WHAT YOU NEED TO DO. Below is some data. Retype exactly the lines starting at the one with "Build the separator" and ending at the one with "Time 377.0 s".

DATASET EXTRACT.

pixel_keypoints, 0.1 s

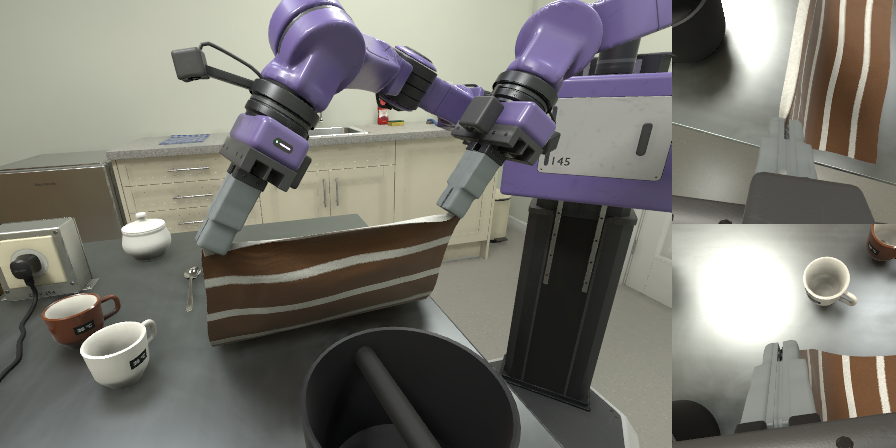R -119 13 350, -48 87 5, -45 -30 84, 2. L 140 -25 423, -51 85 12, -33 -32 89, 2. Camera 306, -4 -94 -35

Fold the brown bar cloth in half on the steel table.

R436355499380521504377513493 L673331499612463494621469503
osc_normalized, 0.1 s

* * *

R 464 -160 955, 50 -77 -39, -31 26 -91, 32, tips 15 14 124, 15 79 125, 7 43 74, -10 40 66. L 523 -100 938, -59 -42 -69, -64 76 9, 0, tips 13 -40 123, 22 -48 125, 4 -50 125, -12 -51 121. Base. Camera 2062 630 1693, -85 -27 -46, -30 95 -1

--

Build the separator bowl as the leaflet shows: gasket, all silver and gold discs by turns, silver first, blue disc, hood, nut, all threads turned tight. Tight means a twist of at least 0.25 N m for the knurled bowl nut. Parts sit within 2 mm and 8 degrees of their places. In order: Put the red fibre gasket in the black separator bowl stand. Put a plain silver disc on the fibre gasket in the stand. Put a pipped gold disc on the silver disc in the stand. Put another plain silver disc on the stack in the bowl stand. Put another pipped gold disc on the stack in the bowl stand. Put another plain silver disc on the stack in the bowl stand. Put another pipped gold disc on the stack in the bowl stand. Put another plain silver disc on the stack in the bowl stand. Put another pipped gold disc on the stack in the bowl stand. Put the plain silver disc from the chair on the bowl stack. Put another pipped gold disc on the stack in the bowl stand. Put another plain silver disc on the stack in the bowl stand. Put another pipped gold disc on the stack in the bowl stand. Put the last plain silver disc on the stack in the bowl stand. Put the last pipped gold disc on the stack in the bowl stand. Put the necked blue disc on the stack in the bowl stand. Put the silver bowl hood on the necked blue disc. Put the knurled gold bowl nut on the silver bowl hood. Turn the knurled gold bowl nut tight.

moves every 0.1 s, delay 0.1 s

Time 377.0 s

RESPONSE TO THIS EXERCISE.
Build the separator bowl as the leaflet shows: gasket, all silver and gold discs by turns, silver first, blue disc, hood, nut, all threads turned tight. Tight means a twist of at least 0.25 N m for the knurled bowl nut. Parts sit within 2 mm and 8 degrees of their places. In order: Put the red fibre gasket in the black separator bowl stand. Put a plain silver disc on the fibre gasket in the stand. Put a pipped gold disc on the silver disc in the stand. Put another plain silver disc on the stack in the bowl stand. Put another pipped gold disc on the stack in the bowl stand. Put another plain silver disc on the stack in the bowl stand. Put another pipped gold disc on the stack in the bowl stand. Put another plain silver disc on the stack in the bowl stand. Put another pipped gold disc on the stack in the bowl stand. Put the plain silver disc from the chair on the bowl stack. Put another pipped gold disc on the stack in the bowl stand. Put another plain silver disc on the stack in the bowl stand. Put another pipped gold disc on the stack in the bowl stand. Put the last plain silver disc on the stack in the bowl stand. Put the last pipped gold disc on the stack in the bowl stand. Put the necked blue disc on the stack in the bowl stand. Put the silver bowl hood on the necked blue disc. Put the knurled gold bowl nut on the silver bowl hood. Turn the knurled gold bowl nut tight.

moves every 0.1 s, delay 0.1 s

Time 377.0 s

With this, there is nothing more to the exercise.